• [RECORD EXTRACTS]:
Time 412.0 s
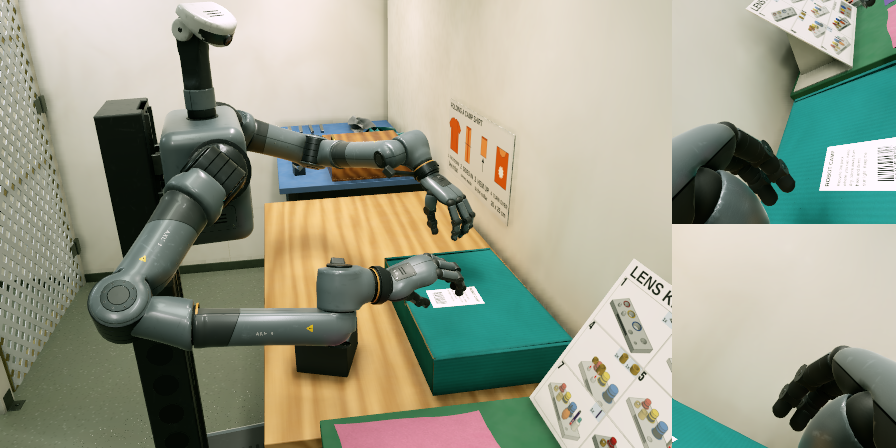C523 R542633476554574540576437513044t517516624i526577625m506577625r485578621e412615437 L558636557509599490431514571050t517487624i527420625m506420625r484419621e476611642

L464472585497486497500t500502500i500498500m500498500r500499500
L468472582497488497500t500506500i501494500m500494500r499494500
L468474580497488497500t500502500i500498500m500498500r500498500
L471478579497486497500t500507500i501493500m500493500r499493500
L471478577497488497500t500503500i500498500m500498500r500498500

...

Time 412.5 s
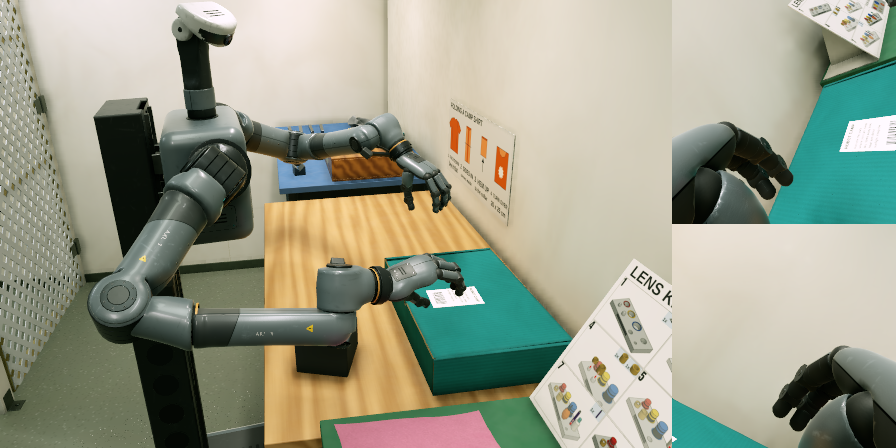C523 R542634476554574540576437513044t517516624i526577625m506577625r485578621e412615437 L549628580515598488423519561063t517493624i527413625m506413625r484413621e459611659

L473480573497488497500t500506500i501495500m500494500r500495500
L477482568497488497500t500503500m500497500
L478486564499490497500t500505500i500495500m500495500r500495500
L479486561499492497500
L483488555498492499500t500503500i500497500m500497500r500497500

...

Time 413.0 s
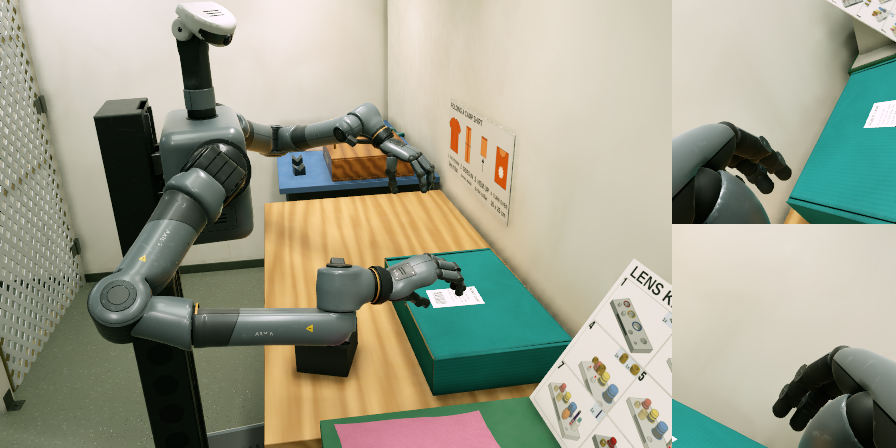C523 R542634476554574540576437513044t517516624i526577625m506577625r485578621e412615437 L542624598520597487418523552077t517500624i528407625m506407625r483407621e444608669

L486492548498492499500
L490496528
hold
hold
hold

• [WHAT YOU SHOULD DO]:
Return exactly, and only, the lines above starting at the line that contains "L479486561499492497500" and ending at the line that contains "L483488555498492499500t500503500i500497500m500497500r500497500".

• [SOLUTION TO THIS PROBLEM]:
L479486561499492497500
L483488555498492499500t500503500i500497500m500497500r500497500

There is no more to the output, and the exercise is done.